Boehringer Ingelheim Pharms., Inc. v. Mylan Pharms., Inc.

Because a method of treating a specific disease for specific patients using a specific compound at specific doses to achieve a specific outcome qualifies as patentable subject matter, the district court’s judgment finding otherwise was reversed.

March 16, 2020

Robins Kaplan GENERICally Speaking: A Hatch-Waxman Litigation Bulletin

Case Name: Boehringer Ingelheim Pharms., Inc. v. Mylan Pharms., Inc., No. 2019-1172, 2020 U.S. App. LEXIS 8393 (Fed. Cir. Mar. 16, 2020) (Circuit Judges Dyk, Moore, and Hughes presiding; Opinion by Moore, J.) (Appeal from D.N.J., Sheridan, J.)

Drug Product and Patent(s)-in-Suit: Tradjenta® (linagliptin); U.S. Patents Nos. 8,853,156 (“the ’156 patent”), 9,173,859 (“the ’859 patent”), and 8,673,927 (“the ’927 patent”)

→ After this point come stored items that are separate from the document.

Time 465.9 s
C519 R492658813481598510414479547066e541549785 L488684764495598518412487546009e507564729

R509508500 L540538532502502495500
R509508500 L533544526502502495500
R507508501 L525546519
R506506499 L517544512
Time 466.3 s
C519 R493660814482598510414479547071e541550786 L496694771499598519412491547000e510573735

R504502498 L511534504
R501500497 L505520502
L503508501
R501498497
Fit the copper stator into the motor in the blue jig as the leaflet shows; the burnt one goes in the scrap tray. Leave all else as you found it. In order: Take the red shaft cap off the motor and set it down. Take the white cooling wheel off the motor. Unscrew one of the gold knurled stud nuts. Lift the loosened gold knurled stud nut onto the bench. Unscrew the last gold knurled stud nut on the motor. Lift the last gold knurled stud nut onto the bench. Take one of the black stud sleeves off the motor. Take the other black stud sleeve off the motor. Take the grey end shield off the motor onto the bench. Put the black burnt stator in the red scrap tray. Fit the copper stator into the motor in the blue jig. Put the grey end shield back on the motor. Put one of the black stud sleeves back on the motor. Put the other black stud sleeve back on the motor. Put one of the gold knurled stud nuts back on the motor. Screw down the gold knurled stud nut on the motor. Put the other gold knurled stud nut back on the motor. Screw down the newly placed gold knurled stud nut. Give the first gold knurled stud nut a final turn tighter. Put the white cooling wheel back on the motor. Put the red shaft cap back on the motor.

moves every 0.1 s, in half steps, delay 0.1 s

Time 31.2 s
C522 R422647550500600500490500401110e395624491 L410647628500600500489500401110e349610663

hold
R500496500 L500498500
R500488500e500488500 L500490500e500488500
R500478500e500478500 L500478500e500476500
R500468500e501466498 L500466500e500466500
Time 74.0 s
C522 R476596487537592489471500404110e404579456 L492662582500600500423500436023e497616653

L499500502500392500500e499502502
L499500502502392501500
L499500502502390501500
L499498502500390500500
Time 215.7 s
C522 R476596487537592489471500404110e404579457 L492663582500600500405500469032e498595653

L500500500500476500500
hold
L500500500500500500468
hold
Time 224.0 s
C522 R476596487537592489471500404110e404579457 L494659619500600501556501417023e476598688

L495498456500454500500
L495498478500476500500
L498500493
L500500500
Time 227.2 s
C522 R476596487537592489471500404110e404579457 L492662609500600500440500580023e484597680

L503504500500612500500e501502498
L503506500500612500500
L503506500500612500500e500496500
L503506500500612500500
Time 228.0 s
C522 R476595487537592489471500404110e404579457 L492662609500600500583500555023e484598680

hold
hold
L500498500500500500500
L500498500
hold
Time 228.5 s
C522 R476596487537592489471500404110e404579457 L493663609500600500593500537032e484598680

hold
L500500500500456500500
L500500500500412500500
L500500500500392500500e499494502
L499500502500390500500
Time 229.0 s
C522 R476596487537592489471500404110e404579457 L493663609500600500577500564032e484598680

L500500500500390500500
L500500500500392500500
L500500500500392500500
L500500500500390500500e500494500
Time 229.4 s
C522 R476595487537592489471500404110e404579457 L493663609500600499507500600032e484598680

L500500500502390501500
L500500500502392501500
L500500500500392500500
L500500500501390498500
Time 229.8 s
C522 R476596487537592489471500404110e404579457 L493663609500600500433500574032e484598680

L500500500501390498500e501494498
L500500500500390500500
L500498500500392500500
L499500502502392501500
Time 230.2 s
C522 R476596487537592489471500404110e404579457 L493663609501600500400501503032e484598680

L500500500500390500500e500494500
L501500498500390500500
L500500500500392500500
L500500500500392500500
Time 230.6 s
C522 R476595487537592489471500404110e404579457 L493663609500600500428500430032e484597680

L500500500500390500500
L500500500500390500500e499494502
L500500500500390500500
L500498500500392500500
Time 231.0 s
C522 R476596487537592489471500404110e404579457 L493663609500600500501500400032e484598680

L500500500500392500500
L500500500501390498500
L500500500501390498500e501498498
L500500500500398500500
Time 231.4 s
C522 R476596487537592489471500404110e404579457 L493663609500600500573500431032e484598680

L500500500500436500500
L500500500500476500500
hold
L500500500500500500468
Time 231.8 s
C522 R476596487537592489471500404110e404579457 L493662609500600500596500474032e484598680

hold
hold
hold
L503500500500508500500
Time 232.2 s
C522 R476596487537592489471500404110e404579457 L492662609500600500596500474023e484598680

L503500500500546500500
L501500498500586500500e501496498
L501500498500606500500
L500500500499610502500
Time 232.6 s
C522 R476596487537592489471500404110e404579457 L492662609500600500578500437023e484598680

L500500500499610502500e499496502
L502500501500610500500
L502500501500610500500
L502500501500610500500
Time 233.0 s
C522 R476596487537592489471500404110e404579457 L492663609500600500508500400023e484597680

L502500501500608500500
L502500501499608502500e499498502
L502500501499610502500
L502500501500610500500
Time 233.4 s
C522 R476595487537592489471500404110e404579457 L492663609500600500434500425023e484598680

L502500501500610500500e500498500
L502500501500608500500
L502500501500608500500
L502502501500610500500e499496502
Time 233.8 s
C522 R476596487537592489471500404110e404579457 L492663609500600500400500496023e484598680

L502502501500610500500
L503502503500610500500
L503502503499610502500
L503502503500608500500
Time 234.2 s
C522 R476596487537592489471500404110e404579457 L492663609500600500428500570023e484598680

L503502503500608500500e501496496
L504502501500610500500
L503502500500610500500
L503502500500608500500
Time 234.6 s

Nature of the Case and Issue(s) Presented: The patents-in-suit claimed methods of treating metabolic diseases, such as diabetes, in a specific subset of patients for whom metformin, the traditional and widely used treatment for these diseases, was contraindicated. In particular, those patents claimed the administration of a a DPP-IV inhibitor, such as linagliptin. Defendants moved for partial summary judgment on the pleadings, alleging that claims 10-17, 24, and 25 of the ’156 patent were directed to ineligible subject matter under 35 U.S.C. § 101. The district court granted the motion, finding that the ’156 patent was directed to the “abstract idea” of “administering the DPP-IV inhibitor to the targeted patient population,” which was ineligible subject matter under 35 U.S.C. § 101 and the two-step framework of Alice Corp. v. CLS Bank Int'l, 573 U.S. 208, 217 (2014). A bench trial ensued on the ’859 and ’927 patents. The district court held the asserted claims of those patents invalid for obviousness-type double patenting in light of the claims of U.S. Patent No. 8,178,541, and invalid as obvious in view of U.S. Patent Application Publication No. 2004/0097510. Boehringer appealed. The Federal Circuit reversed the district court’s judgment that the claims of the ’156 patent were directed to ineligible subject matter under 35 U.S.C. § 101 and affirmed the judgment that the asserted claims of the ’859 and ’927 patents were invalid for obviousness and obviousness-type double patenting.

Why Boehringer Prevailed: Boehringer argued that the claims were directed to a “method of treating a specific disease for specific patients (with renal impairment) using a specific compound (linagliptin) at specific doses (same dose in patients with renal impairment as in patients with normal renal function) to achieve a specific outcome.” Mylan argued that the claims were directed to the natural law that “certain DPP-IV inhibitors (including linagliptin) are metabolized by the liver rather than the kidney.” The Federal Circuit held, consistent with its decision in Vanda Pharms. Inc. v. West-Ward Pharms. Int’l Ltd., 887 F.3d 1117 (Fed. Cir. 2018), the claims were directed to a particular method of treatment under step one and were therefore patent eligible. That certain DPP-IV inhibitors (including linagliptin) were metabolized by the liver rather than the kidney did not make the claim directed to that natural ability. Whether those claims were obvious was an issue for a remanded trial.

Regarding the ’859 and ’927 patents, the district court held that the claims at issue were invalid for obviousness-type double patenting in light of the claims of Boehringer’s earlier-expiring ’541 patent. It also held that the claims would have been obvious in light of the ’510 publication, the priority application with the same specification as the ’541 patent. The Federal Circuit found that the parties presented alternative views of the evidence, and that where there were two permissible views of the evidence, the factfinder’s choice between them could not be clearly erroneous. Therefore, it affirmed the district court’s findings on obviousness and obviousness-type double patenting.